Live Review
Ex Hex, Oslo, London
10th February 2015
Punchy power-pop, made ludicrously, infectiously good fun.
Ex Hex are the kind of band that Kat Stratford would go see at a dingy bar in ’10 Things I Hate About You’. They’d probably be the choice selection of Mean Girls’ resident High School badass Janis Ian, too. Their debut, ‘Rips’, is a exciting, unstoppable record practically custom-made for loaning out from the library of Cool Older Sisters, or blaring from the fuzzed-up loose connection stereos of a teenager’s first clapped-out automobile.
From the off, the band’s mission statement has always been directed towards writing, snappy, sharp-focused pop songs; music that wouldn’t sound out of place playing on the radio in 1982, to paraphrase the words of lead guitarist Mary Timony. Her choice of year is worth a hat doff, too; The Pretenders, The Cars, Joan Jett, Sonic Youth, and of course The Clash’s ‘Combat Rock’. The list goes on. These bands might act as touchstones for Ex Hex, but they’re always just vague reference points. Tonight is - despite the confused touts hungrily swirling around Hackney trying to flog tickets for The xx instead - all about these three musicians onstage, owning every second.
Over the last two decades Ex Hex have been in a veritable king-sized ball-pit of bands between them, from The Aquarium and Fire Tapes to Autoclave, Helium, and the notorious so-called superband Wild Flag, which Timony played in with two thirds of Sleater-Kinney. With all this in mind, it’s not a huge surprise that Ex Hex are totally at home, and treat the stage like their ramshackle rehearsal garage. Kicking over water bottles (Timony apologies profusely for this later, tongue firmly in cheek) and rattling through hair-flippingly unrelenting solos, Ex Hex’s stagecraft shoves showiness out of the way in favour of something that feels more, well, real.
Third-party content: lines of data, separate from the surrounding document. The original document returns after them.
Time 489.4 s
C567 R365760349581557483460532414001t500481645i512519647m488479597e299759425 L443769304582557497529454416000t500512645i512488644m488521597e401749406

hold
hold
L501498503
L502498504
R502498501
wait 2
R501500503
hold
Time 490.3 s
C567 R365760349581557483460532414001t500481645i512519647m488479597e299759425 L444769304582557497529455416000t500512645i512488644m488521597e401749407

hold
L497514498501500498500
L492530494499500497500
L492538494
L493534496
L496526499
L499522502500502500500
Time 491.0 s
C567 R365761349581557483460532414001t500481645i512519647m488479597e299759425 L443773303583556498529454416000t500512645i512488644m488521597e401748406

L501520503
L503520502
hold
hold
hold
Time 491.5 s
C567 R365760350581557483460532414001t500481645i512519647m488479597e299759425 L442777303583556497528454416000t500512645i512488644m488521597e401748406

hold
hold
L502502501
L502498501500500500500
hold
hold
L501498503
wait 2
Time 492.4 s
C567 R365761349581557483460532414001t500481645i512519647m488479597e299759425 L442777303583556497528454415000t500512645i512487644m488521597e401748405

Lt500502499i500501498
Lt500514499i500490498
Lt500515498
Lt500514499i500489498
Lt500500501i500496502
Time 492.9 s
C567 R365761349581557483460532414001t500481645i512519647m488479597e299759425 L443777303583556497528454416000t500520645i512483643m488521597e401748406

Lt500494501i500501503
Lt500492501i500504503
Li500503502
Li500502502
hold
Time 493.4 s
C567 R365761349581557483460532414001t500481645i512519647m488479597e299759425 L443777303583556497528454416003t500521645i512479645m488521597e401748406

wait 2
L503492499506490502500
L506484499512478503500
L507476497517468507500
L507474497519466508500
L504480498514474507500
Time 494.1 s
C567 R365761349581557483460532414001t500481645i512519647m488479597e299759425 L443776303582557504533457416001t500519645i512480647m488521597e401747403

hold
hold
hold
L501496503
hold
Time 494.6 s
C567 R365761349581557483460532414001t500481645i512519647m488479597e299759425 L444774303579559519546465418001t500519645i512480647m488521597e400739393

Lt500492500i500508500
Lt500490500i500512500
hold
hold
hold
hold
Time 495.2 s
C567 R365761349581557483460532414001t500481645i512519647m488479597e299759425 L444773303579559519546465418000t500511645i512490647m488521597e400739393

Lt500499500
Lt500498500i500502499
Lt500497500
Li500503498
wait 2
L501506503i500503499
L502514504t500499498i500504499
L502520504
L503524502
At one point Mary Timony laughs something to herself that sounds suspiciously like “we’re Sleater-Kinney”, and in the encore bassist Betsy Wright gives up playing her instrument completely during a guitar solo, so that she can dance along, hands above head, with the rest of the room. By the end of the show, everybody in the room wishes that they were in Ex Hex too. Punchy power-pop, made ludicrously, infectiously good fun, Ex Hex’s first visit to UK shores is a rip-roaring joy to watch from start to finish.